Wednesday 22 December 2010

Staedtler Noris HB




It's about time I posted about pencils again so this latest post is about the Ford Mondeo of the pencil world: the Staedtler Noris HB school pencil.  Looking around, I see the Noris being used frequently; it's probably the most common pencil in England.  It helps that this pencil is cheap and widely available, often in supermarkets. 

It is used a lot instead of carpenters' pencils.  Back in September 2010 I went to a green woodworking demonstration near my home.  One of the bodgers was using a Noris to mark the wood for turning into a bowl.  In addition to marking materials of all kinds, the Noris is also commonly used for jotting shopping lists or making random notes; it is commonly seen in musicians' instrument cases, for writing on their printed music parts.

I suppose I should continue here with a series of sub-Proustian reminiscences about using this pencil, which has armed generations of schoolchildren here in England.  The trouble is, I don't have any.  I think I used Noris pencils when I was a boy growing up in west London in the 1970s and 1980s, but I have no clear memories of this.  I do remember using the more up-market tradition pencils at school, but when it comes to the humble Noris there's a big blank at the centre of my schoolday memories.  This could be a sign of the sheer ubiquity of this design of pencil that I have no memories of it at all: an object so common it literally faded into the woodwork.


In an effort to make up for temps perdu lost time I have been using a Noris HB at work.  For a child's school pencil, this is remarkably over-engineered; to be honest it's just too good to waste on children.  I have a variety of made-in-Germany and made-in-GB versions here before me, many of them chewed at the end by my eldest daughter (see photo).  There are some variations - on some this is described as the "Noris school pencil", on others, simply, "Noris".  This is a pencil aimed squarely at the lucrative educational market and is a tough, no-nonsense product.  Sculpted from light, porous European wood (no cedar here) and with one of Staedtler's durable graphite lead cores, this is equipped for the rigours of the school day (namely being dropped from a desk, having the tip snapped off when drawing a circle in maths, writing a graffito in the back of an exercise book, illustrating the water cycle in the Ice Age, poking a classmate and being dropped from a desk etc).
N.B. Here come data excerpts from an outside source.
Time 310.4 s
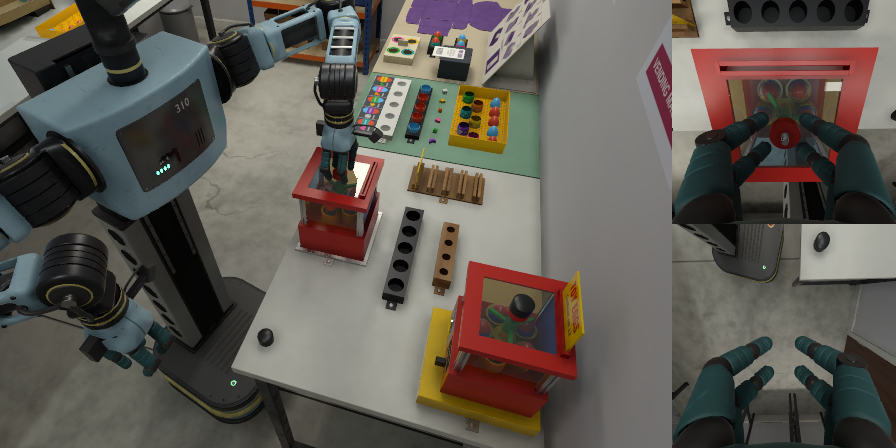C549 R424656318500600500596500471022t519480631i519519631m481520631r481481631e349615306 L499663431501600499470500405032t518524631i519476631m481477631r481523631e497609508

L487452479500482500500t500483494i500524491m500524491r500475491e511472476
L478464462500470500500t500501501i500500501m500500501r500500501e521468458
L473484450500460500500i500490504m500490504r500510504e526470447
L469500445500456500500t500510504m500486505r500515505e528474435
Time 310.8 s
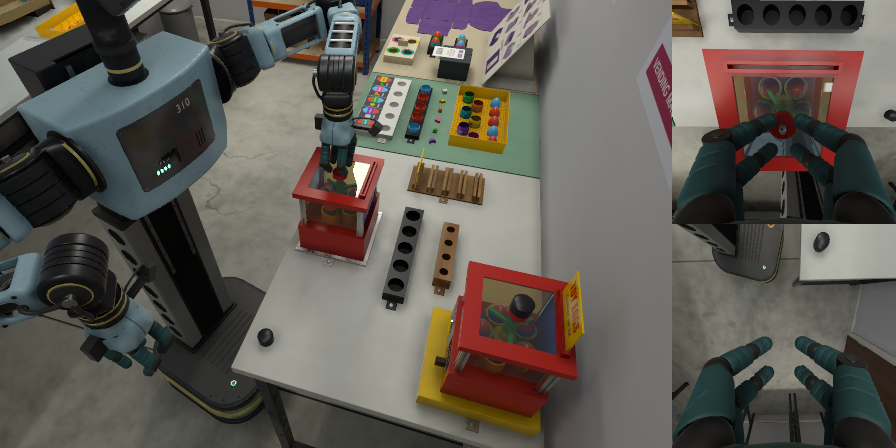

The overall appearance is as would be expected: a yellow-and-black striped pencil, topped off with a painted endcap in a variety of colours in its non-eraser tipped variant, Art. Nr. 120. The eraser-tipped version, the 122, can be found in stationers' such as Rymans, but is much less common.

The Noris is manufactured in five grades: 2B, B, HB, H and 2H.  In the wild, the most common sub-species sports a red endcap, this being the HB variety.  I have two blister-packs of these common birds, in a multipack option offered by Staedtler in supermarkets, probably with the start of the school year in mind.  Here, a pack of ten Noris HBs, bundled with a Mars eraser and a functional Staedtler sharpener, is sold in my local Tesco for the bargain price of GBP2.50.  In my local stationers', the eraser alone is a quid. Tesco also offer a pack of five assorted Noris grades for GBP1.40, and a three-pack of 2Bs for a pound.  All offer astoundingly good value for money.

The lead is fairly dark, though not as dark as the tradition's HB.  It is slightly harder than the tradition as well, probably to enable less frequent sharpening.  On the paper, it leaves a slate-grey line which allows the user to vary its width.  I found that I could write for a long time between sharpenings.  At one point I managed to sharpen a Noris successfully with my KUM Long Point sharpener.  This was good news, but turned out to be a one-off only; when I tried to use the Long Point again, I found my old problem of broken leads had returned.  After three or four attempts to sharpen with the Long Point, I abandoned the idea and went back to using my standard KUM sharpener, which left me with a three-inch long stub and a pile of yellow-and-black sharpenings.

The lead smears a bit on the paper, though less so than the tradition HB lead.  I have not tried using any grade of Noris other than the HB, so I can't report how those perform, but the HB certainly does a fine job of writing, drawing or marking as you require.

8 comments:

  1. Thank you for your post about that classic pencil! To me it is almost a design icon.

    I would like to add that the German-made Noris 120 pencil has the same lead as the German tradition 110 and Lumograph 100; only the wood of these pencil (jelutong/cedar) differs.

    The finish of the Staedtler pencils is very lavish. The lacquering is done in several steps and includes - in the case of the Noris 120 - four layers of yellow lacquer. If you look very closely you can notice the transparent lacquer that is applied to the cap and ends about two millimetres below the white ring.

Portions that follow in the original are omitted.